The combined treatment of alpelisib and cetuximab markedly inhibited OSCC progression in vivo compared with that in either agent alone; however, there was no significant association with tumor size. This could be due to the antitumor effects of alpelisib or cetuximab alone in the xenograft tumor, which was evident from the decreased protein expression levels of PI3Kp110α from immunohistochemistry analysis.

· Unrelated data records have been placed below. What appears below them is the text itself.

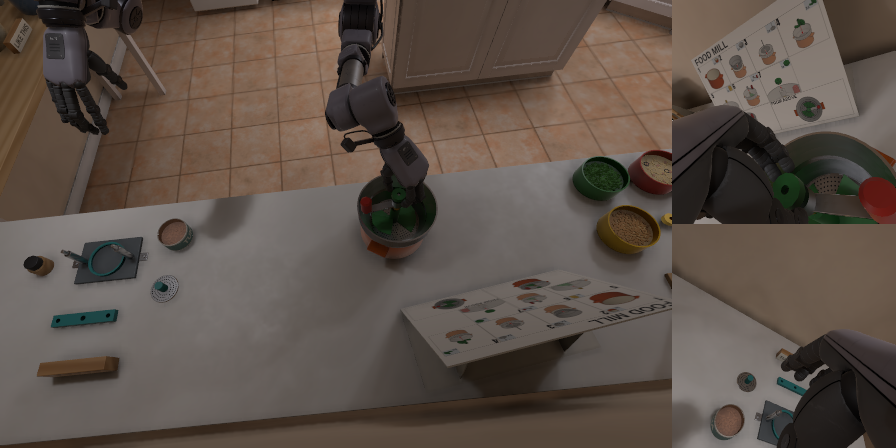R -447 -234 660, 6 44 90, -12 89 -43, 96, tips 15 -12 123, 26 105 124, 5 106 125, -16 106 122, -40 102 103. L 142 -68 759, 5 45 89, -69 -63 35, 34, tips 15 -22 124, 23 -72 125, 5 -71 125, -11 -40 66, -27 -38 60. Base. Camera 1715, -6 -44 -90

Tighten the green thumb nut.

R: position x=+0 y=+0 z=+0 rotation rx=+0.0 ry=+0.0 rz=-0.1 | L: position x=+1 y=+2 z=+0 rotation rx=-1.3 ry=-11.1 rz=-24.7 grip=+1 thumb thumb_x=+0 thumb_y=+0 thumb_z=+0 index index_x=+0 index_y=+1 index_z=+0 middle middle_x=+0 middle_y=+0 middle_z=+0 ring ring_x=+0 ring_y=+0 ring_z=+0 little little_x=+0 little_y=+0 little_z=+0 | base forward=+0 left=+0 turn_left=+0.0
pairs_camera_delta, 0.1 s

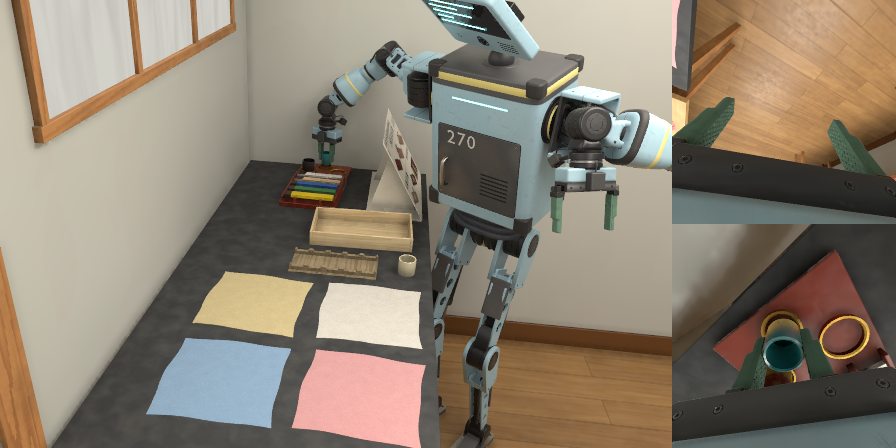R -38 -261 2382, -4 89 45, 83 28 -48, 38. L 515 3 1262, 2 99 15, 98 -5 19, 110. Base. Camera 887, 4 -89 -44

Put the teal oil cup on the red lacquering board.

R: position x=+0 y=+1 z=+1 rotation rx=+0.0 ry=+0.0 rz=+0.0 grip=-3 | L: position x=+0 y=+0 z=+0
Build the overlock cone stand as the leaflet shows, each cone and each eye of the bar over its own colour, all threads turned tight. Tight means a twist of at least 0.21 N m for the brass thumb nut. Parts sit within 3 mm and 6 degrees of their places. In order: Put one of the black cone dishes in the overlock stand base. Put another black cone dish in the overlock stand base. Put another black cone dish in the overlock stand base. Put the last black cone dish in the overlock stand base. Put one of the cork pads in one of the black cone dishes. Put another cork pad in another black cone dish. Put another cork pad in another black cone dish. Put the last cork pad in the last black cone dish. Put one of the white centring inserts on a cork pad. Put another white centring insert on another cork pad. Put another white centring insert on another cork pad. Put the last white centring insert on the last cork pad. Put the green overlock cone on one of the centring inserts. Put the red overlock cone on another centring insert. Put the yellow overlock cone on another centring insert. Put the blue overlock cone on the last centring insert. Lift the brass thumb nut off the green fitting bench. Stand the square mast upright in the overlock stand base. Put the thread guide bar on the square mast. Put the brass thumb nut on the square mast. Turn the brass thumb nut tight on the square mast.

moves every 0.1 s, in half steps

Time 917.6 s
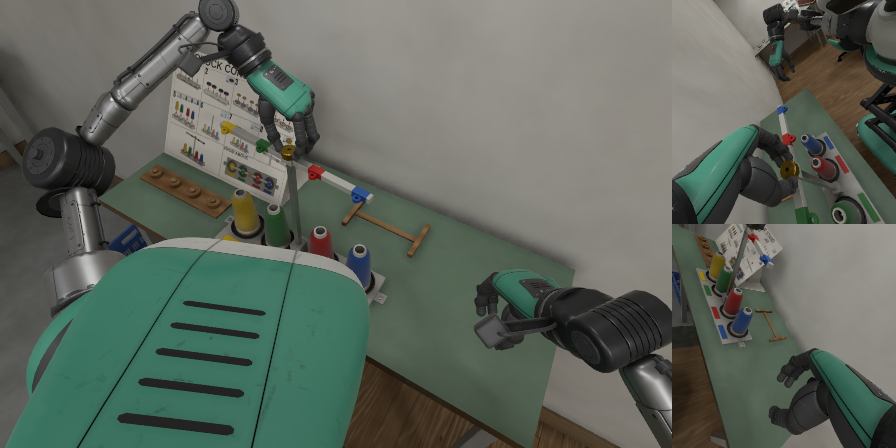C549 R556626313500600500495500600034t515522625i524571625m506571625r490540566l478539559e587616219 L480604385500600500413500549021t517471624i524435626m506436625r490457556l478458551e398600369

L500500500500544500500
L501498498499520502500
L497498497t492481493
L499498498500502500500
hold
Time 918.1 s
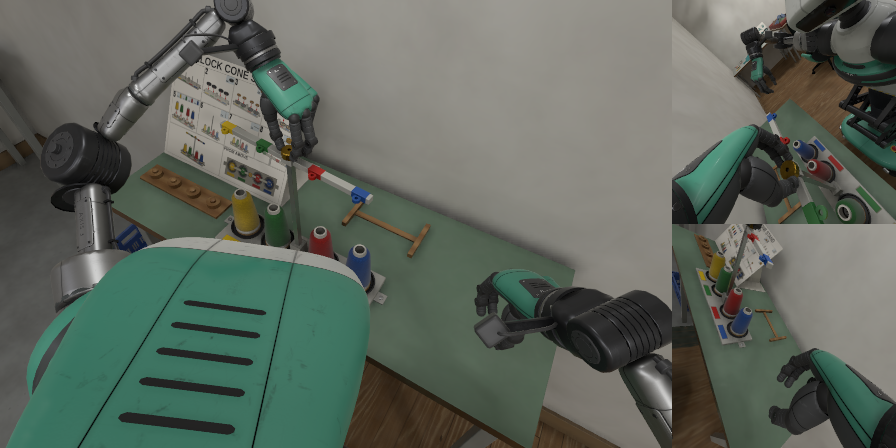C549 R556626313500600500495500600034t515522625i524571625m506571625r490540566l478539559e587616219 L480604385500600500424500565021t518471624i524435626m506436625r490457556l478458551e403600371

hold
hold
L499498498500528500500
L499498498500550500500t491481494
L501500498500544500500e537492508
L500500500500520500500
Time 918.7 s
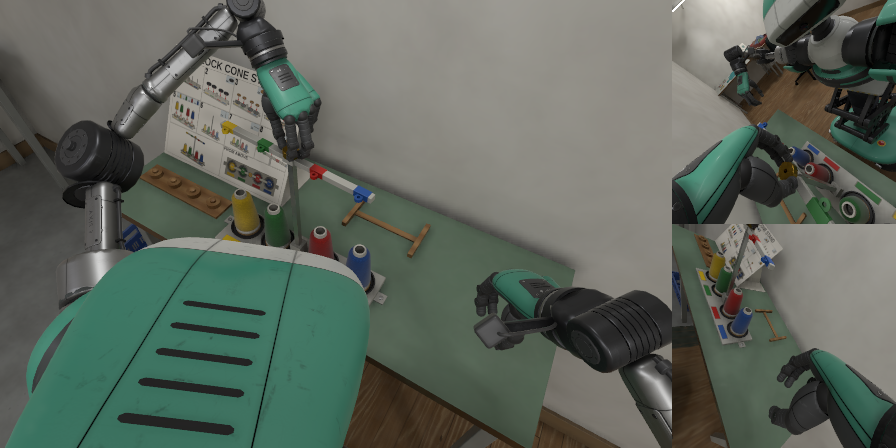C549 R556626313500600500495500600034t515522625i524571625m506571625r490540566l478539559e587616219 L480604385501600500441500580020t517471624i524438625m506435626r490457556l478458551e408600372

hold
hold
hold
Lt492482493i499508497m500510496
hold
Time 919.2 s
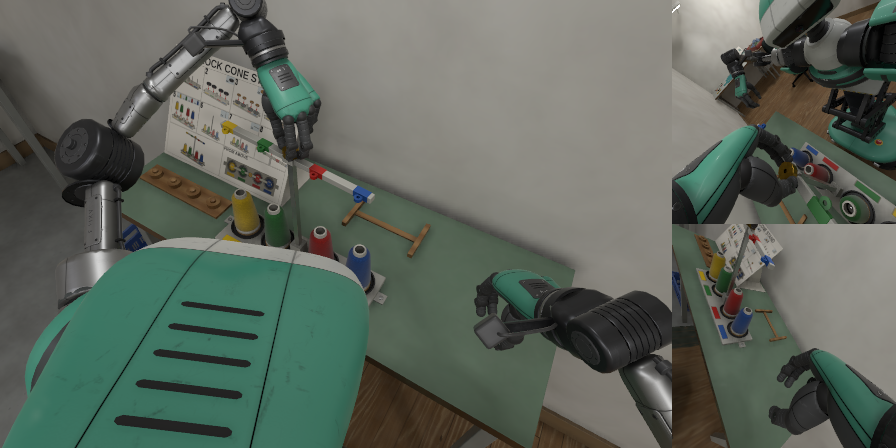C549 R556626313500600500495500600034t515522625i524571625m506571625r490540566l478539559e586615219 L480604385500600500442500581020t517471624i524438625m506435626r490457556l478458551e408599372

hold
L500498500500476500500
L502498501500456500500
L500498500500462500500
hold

The immunohistochemical study is retrospective nature and includes a small number of cases from a single institution, which is a limitation to the present study. Therefore, an intergroup study with an increased number of cases is required.

In conclusion, the results of the present study suggest that the PI3K pathway plays an important role in cetuximab-resistant OSCC, and that combined treatment with alpelisib and cetuximab may overcome cetuximab resistance. Previous studies have revealed that, nivolmab, an anti-programmed cell death protein 1 (PD-1) monoclonal antibody, has been recommended as another treatment option for R/M HNSCC (3,30). However, the overall response rate is not high, thus additional treatment options are required. Therefore, novel systemic drug treatment regimens that include PI3K inhibitors are expected to further improve the survival of patients with cetuximab-resistant OSCC in the future.